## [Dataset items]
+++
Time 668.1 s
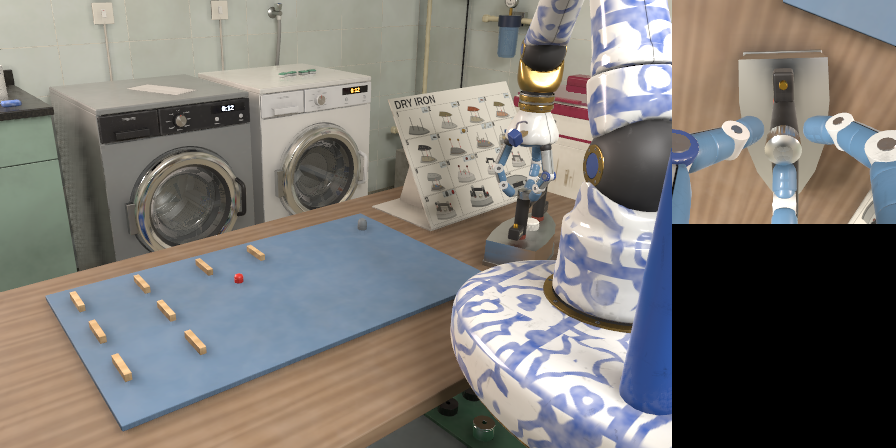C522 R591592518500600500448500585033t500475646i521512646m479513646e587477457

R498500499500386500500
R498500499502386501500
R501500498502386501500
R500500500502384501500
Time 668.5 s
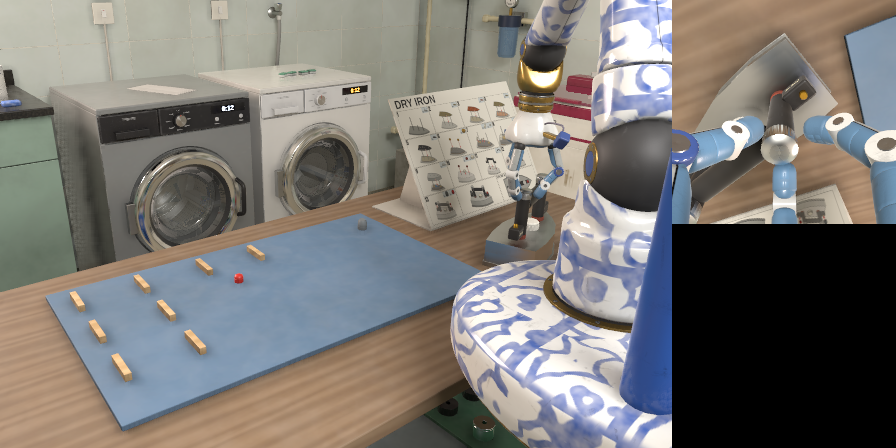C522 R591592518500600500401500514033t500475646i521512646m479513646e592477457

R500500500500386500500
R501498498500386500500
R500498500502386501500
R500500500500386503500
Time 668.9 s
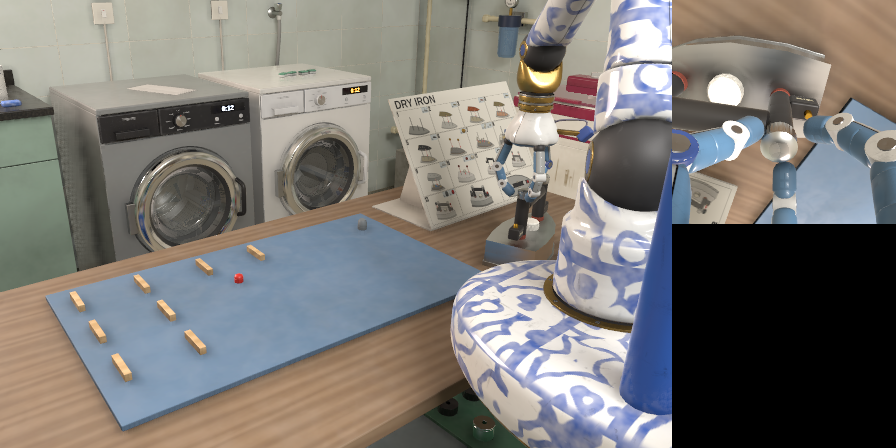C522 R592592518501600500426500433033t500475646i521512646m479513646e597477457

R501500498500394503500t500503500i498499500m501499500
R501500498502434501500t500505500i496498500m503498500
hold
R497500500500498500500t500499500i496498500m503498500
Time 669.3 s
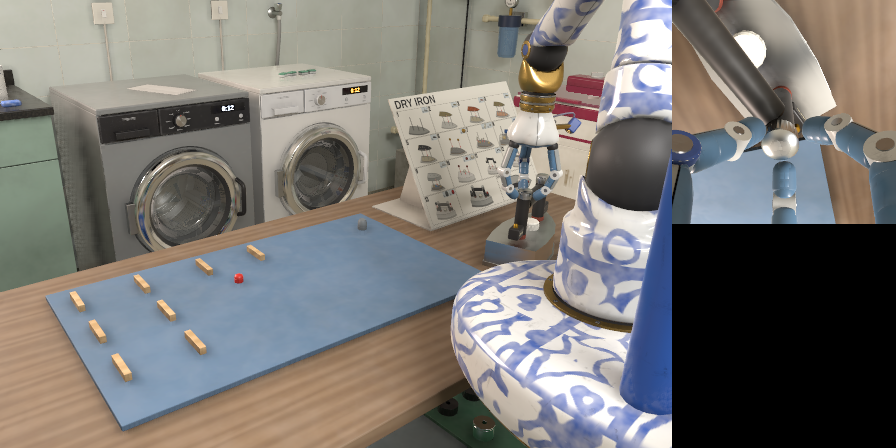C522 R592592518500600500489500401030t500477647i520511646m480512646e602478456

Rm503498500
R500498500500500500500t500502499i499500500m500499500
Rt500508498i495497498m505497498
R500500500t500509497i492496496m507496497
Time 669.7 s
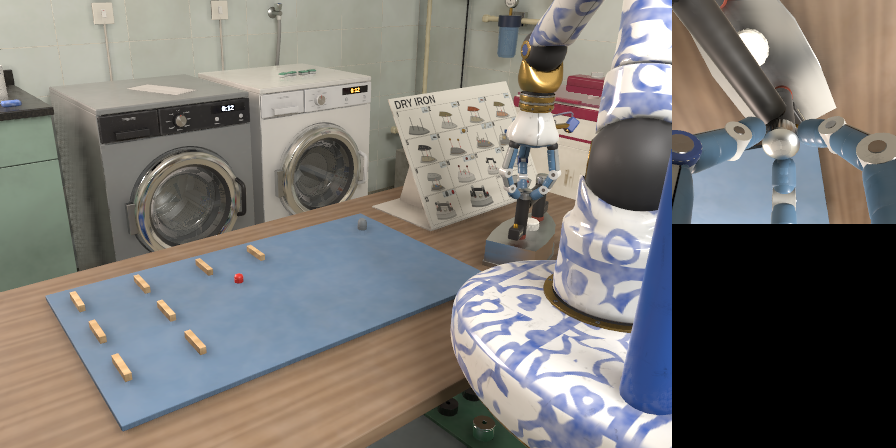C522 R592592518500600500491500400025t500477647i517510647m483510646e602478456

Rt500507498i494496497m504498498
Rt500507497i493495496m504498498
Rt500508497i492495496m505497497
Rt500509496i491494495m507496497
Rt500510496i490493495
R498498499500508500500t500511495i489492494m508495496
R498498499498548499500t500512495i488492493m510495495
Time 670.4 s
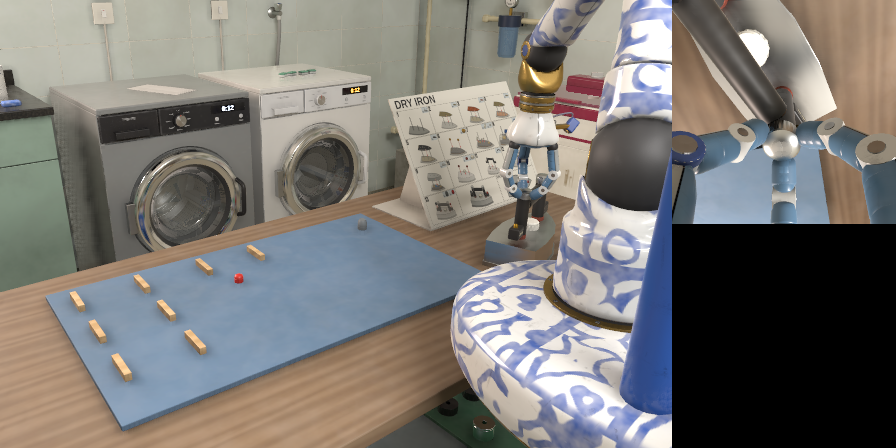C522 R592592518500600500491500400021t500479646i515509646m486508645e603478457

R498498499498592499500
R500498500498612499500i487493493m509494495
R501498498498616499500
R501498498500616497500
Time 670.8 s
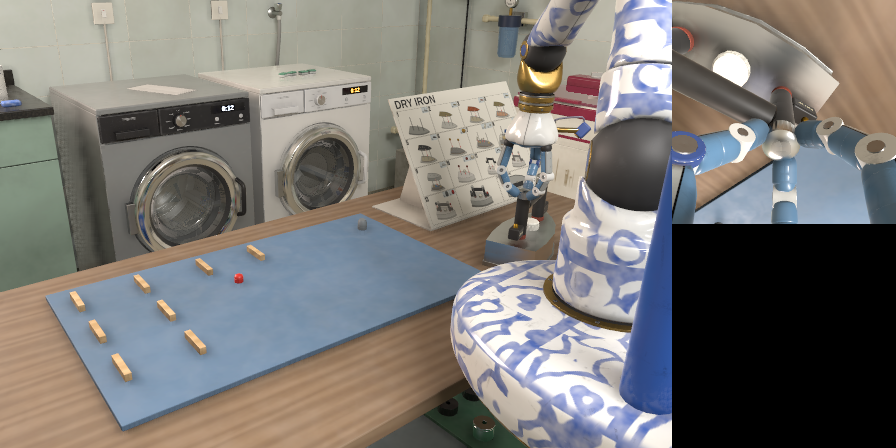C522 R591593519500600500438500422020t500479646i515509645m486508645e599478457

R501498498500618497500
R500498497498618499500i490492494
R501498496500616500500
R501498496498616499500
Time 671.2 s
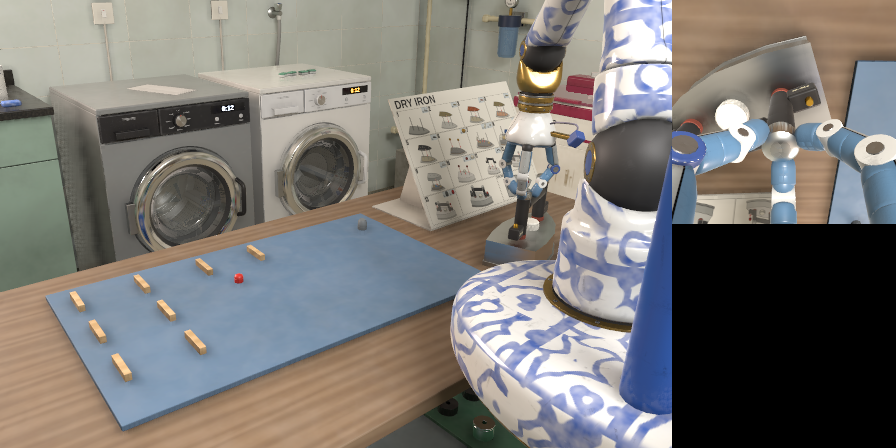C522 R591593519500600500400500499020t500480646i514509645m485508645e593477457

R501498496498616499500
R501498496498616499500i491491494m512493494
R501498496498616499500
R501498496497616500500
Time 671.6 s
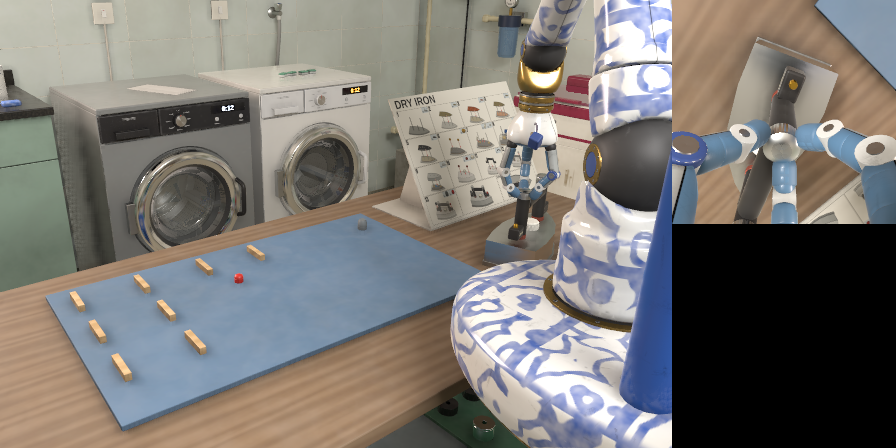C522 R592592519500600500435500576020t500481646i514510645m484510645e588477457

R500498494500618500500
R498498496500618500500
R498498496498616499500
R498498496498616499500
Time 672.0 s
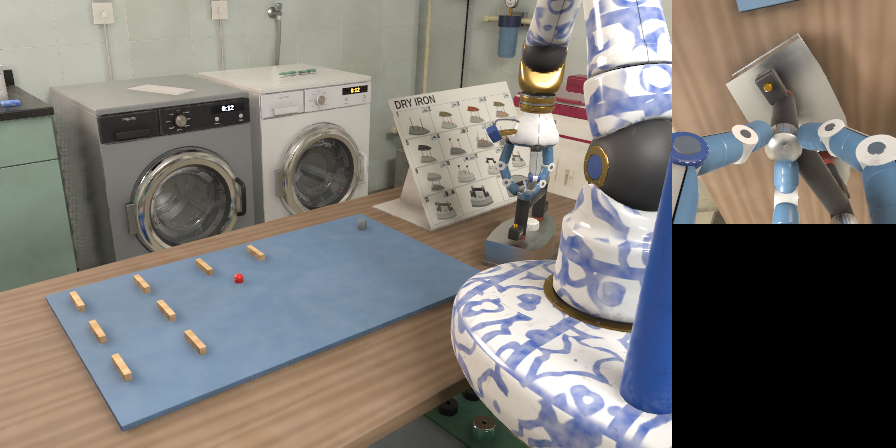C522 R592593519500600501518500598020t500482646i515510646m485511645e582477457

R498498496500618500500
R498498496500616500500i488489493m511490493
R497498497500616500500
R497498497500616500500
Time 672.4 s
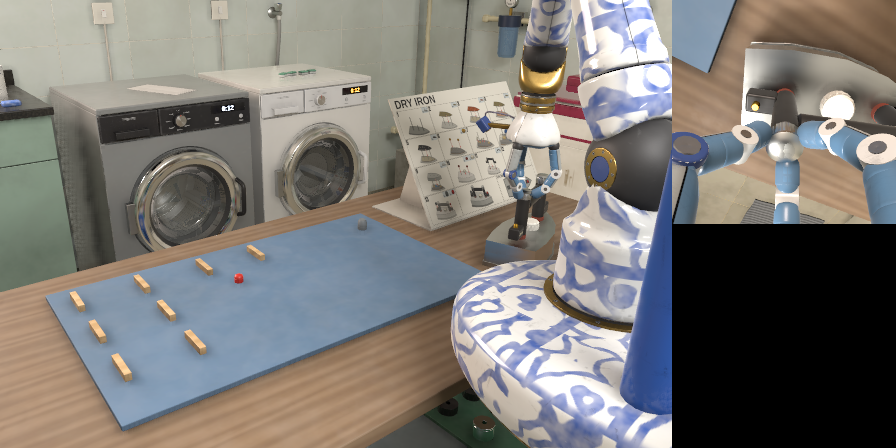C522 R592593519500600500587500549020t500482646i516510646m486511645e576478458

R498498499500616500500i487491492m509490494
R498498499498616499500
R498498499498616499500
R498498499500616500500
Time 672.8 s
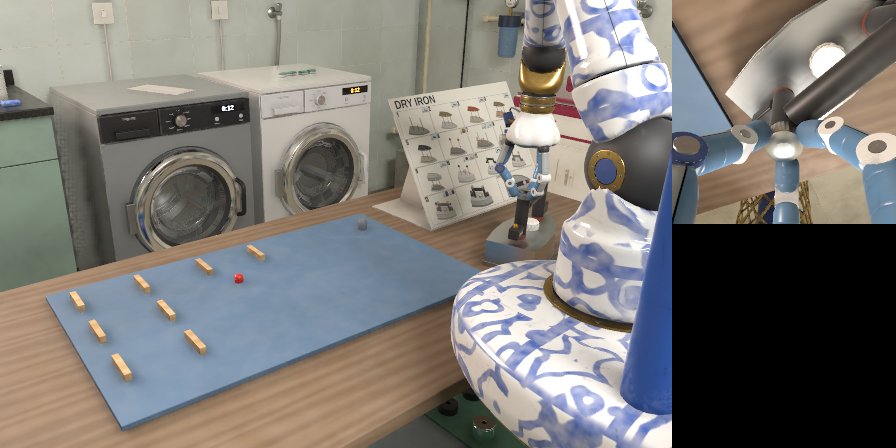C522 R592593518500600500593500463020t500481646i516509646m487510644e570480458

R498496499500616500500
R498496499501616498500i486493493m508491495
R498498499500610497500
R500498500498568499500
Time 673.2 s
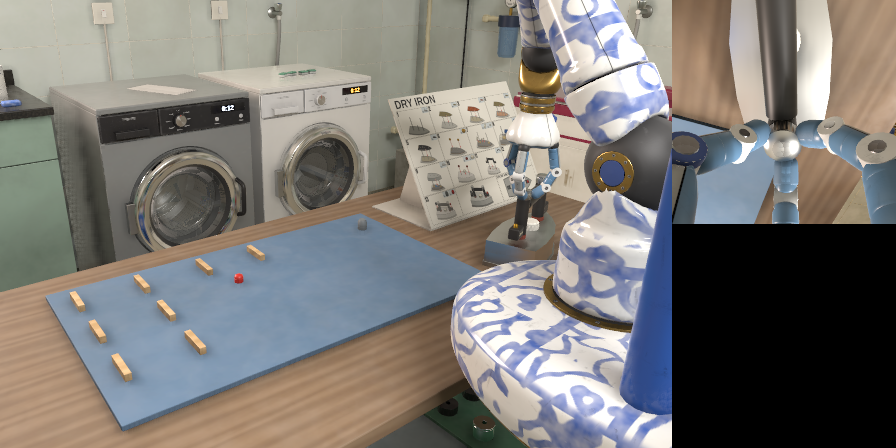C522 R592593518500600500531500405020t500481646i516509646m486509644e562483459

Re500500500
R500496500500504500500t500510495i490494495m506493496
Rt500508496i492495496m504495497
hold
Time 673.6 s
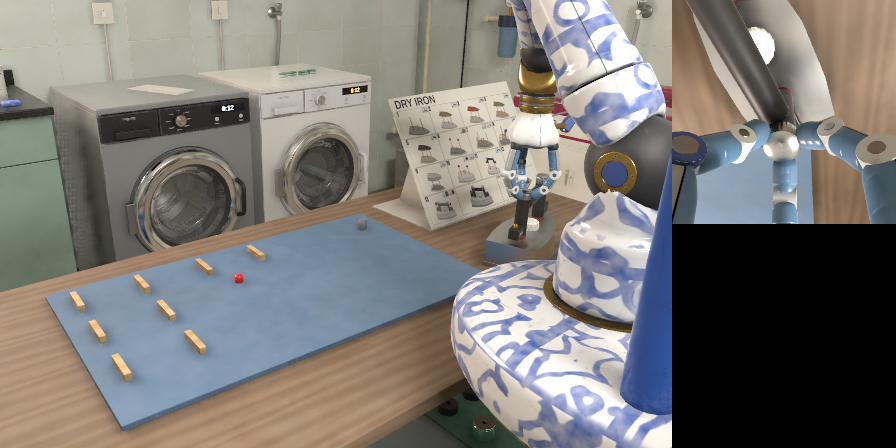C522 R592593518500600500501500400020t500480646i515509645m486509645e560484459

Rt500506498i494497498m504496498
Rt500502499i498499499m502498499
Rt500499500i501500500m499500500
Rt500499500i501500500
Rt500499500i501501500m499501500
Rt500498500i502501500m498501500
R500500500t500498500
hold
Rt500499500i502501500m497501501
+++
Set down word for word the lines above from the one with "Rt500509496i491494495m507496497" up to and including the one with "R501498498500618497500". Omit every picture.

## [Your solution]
Rt500509496i491494495m507496497
Rt500510496i490493495
R498498499500508500500t500511495i489492494m508495496
R498498499498548499500t500512495i488492493m510495495
Time 670.4 s
C522 R592592518500600500491500400021t500479646i515509646m486508645e603478457

R498498499498592499500
R500498500498612499500i487493493m509494495
R501498498498616499500
R501498498500616497500
Time 670.8 s
C522 R591593519500600500438500422020t500479646i515509645m486508645e599478457

R501498498500618497500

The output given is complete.